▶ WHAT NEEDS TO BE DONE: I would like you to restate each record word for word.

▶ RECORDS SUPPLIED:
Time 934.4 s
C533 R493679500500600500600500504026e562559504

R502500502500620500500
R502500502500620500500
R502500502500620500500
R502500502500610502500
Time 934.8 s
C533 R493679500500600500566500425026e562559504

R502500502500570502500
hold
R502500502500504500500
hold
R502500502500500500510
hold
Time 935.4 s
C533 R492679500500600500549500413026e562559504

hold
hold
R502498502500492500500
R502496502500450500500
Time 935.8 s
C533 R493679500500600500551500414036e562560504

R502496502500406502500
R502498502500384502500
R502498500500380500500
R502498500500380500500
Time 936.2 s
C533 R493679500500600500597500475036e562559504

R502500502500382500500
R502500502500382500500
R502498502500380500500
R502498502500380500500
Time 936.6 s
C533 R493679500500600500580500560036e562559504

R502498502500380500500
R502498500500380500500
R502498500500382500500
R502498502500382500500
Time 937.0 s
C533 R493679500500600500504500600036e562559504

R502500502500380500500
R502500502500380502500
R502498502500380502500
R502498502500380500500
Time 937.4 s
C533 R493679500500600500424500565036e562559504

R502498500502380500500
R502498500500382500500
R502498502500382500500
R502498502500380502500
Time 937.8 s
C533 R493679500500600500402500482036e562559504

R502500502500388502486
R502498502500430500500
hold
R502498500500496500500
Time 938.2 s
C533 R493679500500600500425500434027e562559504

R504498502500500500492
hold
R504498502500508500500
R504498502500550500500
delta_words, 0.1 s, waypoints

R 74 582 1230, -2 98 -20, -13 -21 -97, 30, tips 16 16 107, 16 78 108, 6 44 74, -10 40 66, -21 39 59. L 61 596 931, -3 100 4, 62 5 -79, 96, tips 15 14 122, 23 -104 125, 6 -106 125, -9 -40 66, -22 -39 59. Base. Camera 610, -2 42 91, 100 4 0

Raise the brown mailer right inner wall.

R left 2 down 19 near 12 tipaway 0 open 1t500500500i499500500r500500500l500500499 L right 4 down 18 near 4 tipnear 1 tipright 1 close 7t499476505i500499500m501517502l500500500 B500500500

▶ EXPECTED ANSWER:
Time 934.4 s
C533 R493679500500600500600500504026e562559504

R502500502500620500500
R502500502500620500500
R502500502500620500500
R502500502500610502500
Time 934.8 s
C533 R493679500500600500566500425026e562559504

R502500502500570502500
hold
R502500502500504500500
hold
R502500502500500500510
hold
Time 935.4 s
C533 R492679500500600500549500413026e562559504

hold
hold
R502498502500492500500
R502496502500450500500
Time 935.8 s
C533 R493679500500600500551500414036e562560504

R502496502500406502500
R502498502500384502500
R502498500500380500500
R502498500500380500500
Time 936.2 s
C533 R493679500500600500597500475036e562559504

R502500502500382500500
R502500502500382500500
R502498502500380500500
R502498502500380500500
Time 936.6 s
C533 R493679500500600500580500560036e562559504

R502498502500380500500
R502498500500380500500
R502498500500382500500
R502498502500382500500
Time 937.0 s
C533 R493679500500600500504500600036e562559504

R502500502500380500500
R502500502500380502500
R502498502500380502500
R502498502500380500500
Time 937.4 s
C533 R493679500500600500424500565036e562559504

R502498500502380500500
R502498500500382500500
R502498502500382500500
R502498502500380502500
Time 937.8 s
C533 R493679500500600500402500482036e562559504

R502500502500388502486
R502498502500430500500
hold
R502498500500496500500
Time 938.2 s
C533 R493679500500600500425500434027e562559504

R504498502500500500492
hold
R504498502500508500500
R504498502500550500500
delta_words, 0.1 s, waypoints

R 74 582 1230, -2 98 -20, -13 -21 -97, 30, tips 16 16 107, 16 78 108, 6 44 74, -10 40 66, -21 39 59. L 61 596 931, -3 100 4, 62 5 -79, 96, tips 15 14 122, 23 -104 125, 6 -106 125, -9 -40 66, -22 -39 59. Base. Camera 610, -2 42 91, 100 4 0

Raise the brown mailer right inner wall.

R left 2 down 19 near 12 tipaway 0 open 1t500500500i499500500r500500500l500500499 L right 4 down 18 near 4 tipnear 1 tipright 1 close 7t499476505i500499500m501517502l500500500 B500500500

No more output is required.